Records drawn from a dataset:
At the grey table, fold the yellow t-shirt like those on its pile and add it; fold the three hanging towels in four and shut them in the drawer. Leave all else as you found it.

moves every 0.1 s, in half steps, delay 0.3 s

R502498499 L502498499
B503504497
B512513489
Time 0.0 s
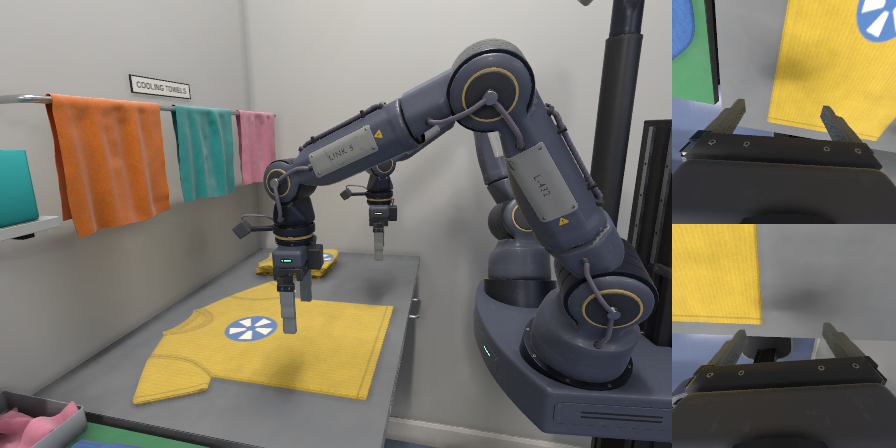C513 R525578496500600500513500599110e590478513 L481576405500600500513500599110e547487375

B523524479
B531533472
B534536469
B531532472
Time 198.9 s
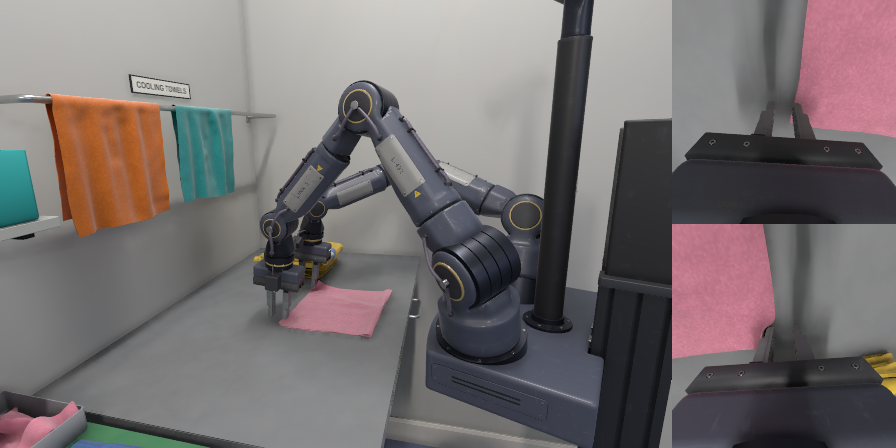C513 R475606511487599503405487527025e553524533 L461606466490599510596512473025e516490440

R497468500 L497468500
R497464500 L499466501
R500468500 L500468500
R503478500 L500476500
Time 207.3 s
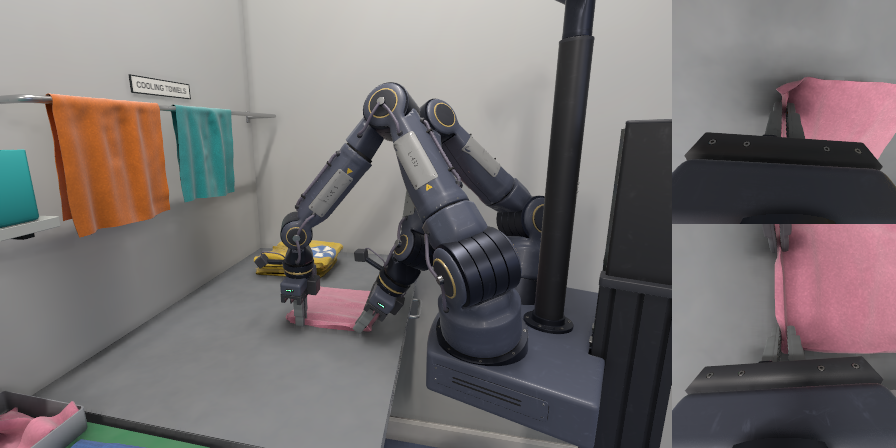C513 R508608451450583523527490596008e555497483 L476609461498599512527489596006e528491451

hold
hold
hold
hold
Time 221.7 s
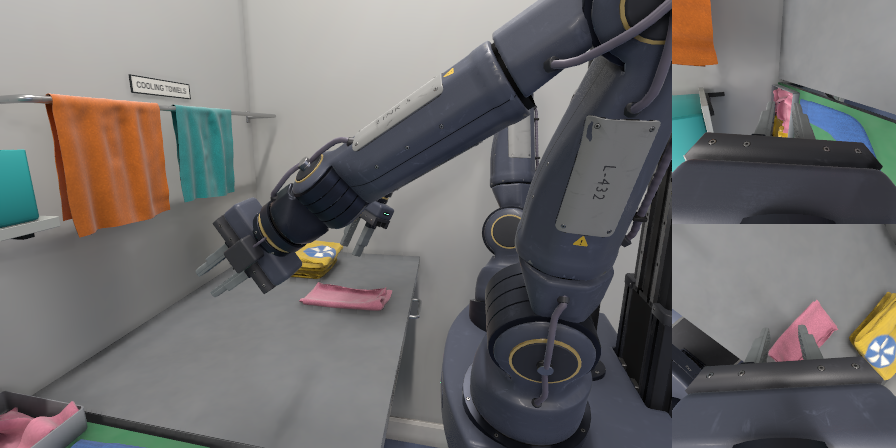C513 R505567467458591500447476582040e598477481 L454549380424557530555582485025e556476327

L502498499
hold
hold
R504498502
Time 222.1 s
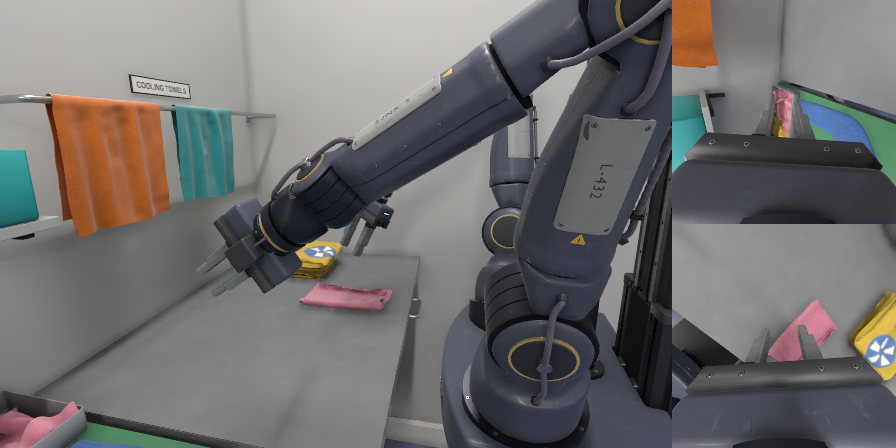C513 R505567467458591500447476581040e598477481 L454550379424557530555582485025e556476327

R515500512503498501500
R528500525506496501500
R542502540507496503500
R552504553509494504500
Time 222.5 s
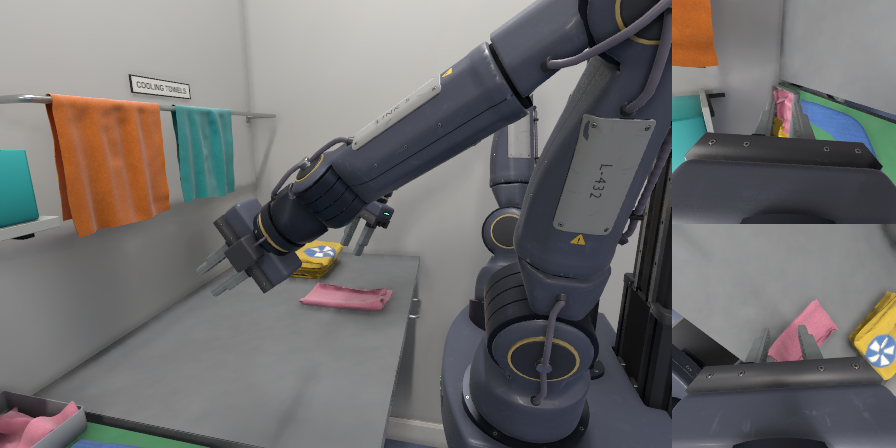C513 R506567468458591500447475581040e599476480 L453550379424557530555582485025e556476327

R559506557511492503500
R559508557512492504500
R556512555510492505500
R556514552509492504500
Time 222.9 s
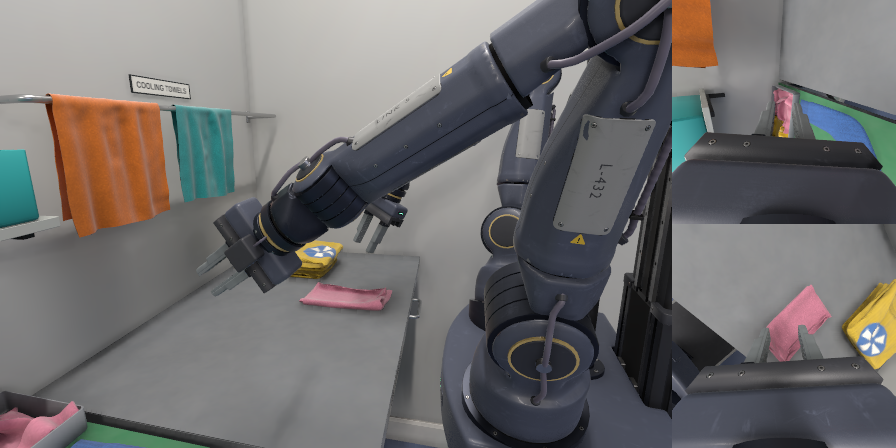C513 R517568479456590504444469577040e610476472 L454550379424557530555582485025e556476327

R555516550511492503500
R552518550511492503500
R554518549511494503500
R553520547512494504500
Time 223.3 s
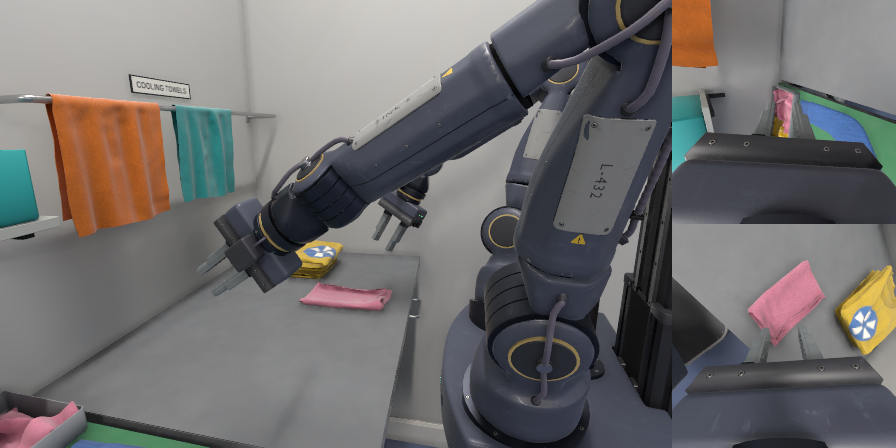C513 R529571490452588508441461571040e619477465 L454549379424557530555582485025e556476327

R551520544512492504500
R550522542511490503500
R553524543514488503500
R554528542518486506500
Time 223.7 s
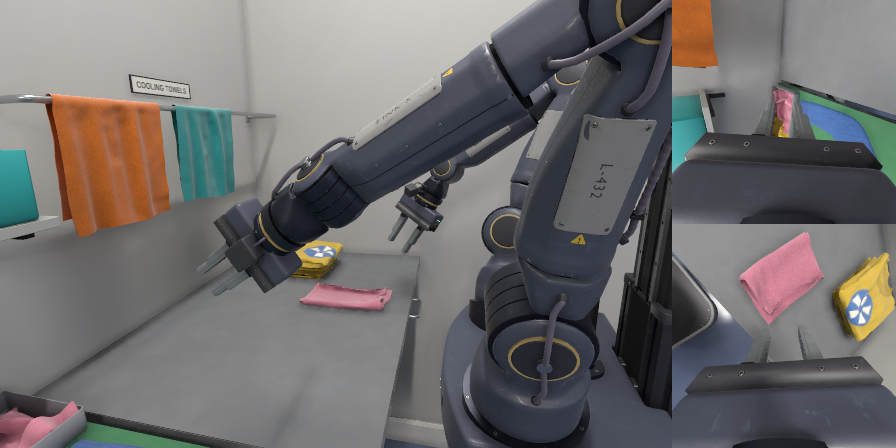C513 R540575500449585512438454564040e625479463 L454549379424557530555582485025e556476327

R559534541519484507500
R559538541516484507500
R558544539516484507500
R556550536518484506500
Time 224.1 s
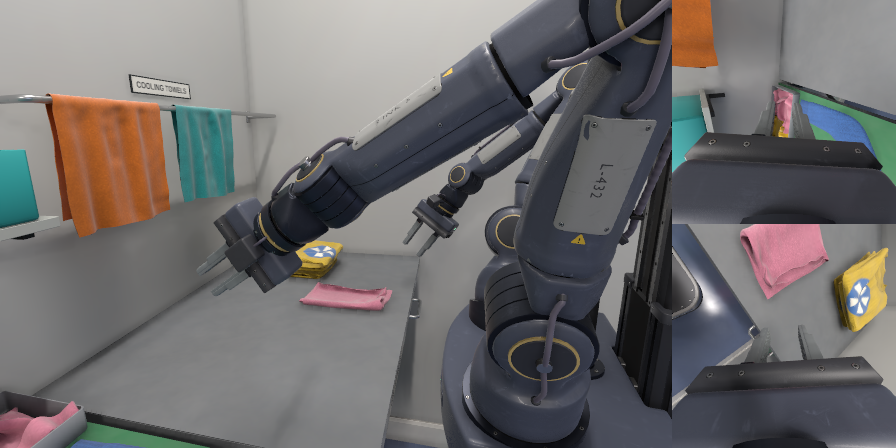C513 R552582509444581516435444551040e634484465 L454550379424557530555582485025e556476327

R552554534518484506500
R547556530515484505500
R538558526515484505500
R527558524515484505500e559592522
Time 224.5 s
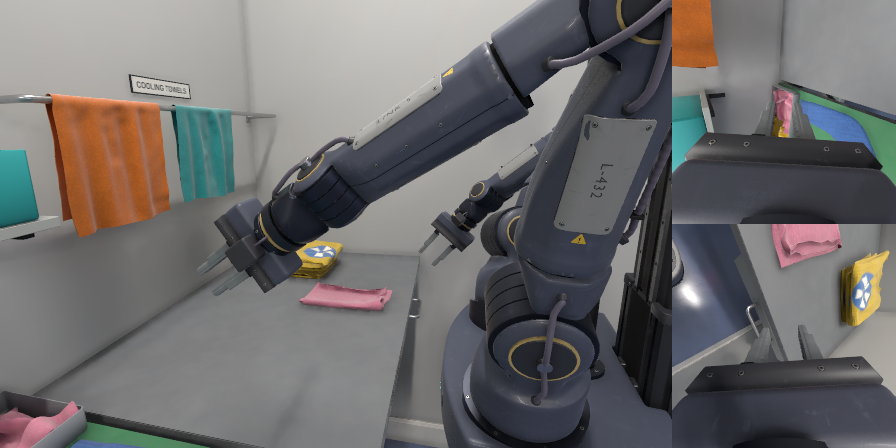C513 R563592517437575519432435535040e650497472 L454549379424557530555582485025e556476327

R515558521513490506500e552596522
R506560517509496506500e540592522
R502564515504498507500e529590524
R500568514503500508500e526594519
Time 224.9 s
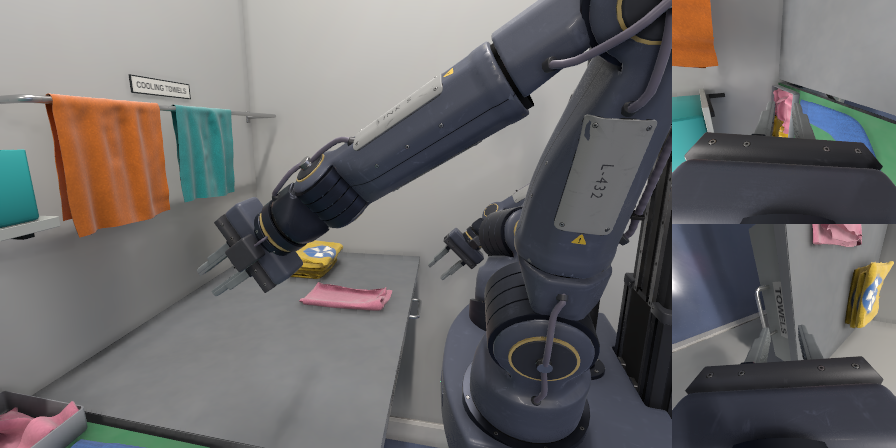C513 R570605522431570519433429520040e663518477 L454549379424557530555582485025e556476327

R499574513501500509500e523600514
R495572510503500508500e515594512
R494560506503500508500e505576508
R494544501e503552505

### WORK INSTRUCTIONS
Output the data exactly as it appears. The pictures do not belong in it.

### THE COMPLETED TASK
At the grey table, fold the yellow t-shirt like those on its pile and add it; fold the three hanging towels in four and shut them in the drawer. Leave all else as you found it.

moves every 0.1 s, in half steps, delay 0.3 s

R502498499 L502498499
B503504497
B512513489
Time 0.0 s
C513 R525578496500600500513500599110e590478513 L481576405500600500513500599110e547487375

B523524479
B531533472
B534536469
B531532472
Time 198.9 s
C513 R475606511487599503405487527025e553524533 L461606466490599510596512473025e516490440

R497468500 L497468500
R497464500 L499466501
R500468500 L500468500
R503478500 L500476500
Time 207.3 s
C513 R508608451450583523527490596008e555497483 L476609461498599512527489596006e528491451

hold
hold
hold
hold
Time 221.7 s
C513 R505567467458591500447476582040e598477481 L454549380424557530555582485025e556476327

L502498499
hold
hold
R504498502
Time 222.1 s
C513 R505567467458591500447476581040e598477481 L454550379424557530555582485025e556476327

R515500512503498501500
R528500525506496501500
R542502540507496503500
R552504553509494504500
Time 222.5 s
C513 R506567468458591500447475581040e599476480 L453550379424557530555582485025e556476327

R559506557511492503500
R559508557512492504500
R556512555510492505500
R556514552509492504500
Time 222.9 s
C513 R517568479456590504444469577040e610476472 L454550379424557530555582485025e556476327

R555516550511492503500
R552518550511492503500
R554518549511494503500
R553520547512494504500
Time 223.3 s
C513 R529571490452588508441461571040e619477465 L454549379424557530555582485025e556476327

R551520544512492504500
R550522542511490503500
R553524543514488503500
R554528542518486506500
Time 223.7 s
C513 R540575500449585512438454564040e625479463 L454549379424557530555582485025e556476327

R559534541519484507500
R559538541516484507500
R558544539516484507500
R556550536518484506500
Time 224.1 s
C513 R552582509444581516435444551040e634484465 L454550379424557530555582485025e556476327

R552554534518484506500
R547556530515484505500
R538558526515484505500
R527558524515484505500e559592522
Time 224.5 s
C513 R563592517437575519432435535040e650497472 L454549379424557530555582485025e556476327

R515558521513490506500e552596522
R506560517509496506500e540592522
R502564515504498507500e529590524
R500568514503500508500e526594519
Time 224.9 s
C513 R570605522431570519433429520040e663518477 L454549379424557530555582485025e556476327

R499574513501500509500e523600514
R495572510503500508500e515594512
R494560506503500508500e505576508
R494544501e503552505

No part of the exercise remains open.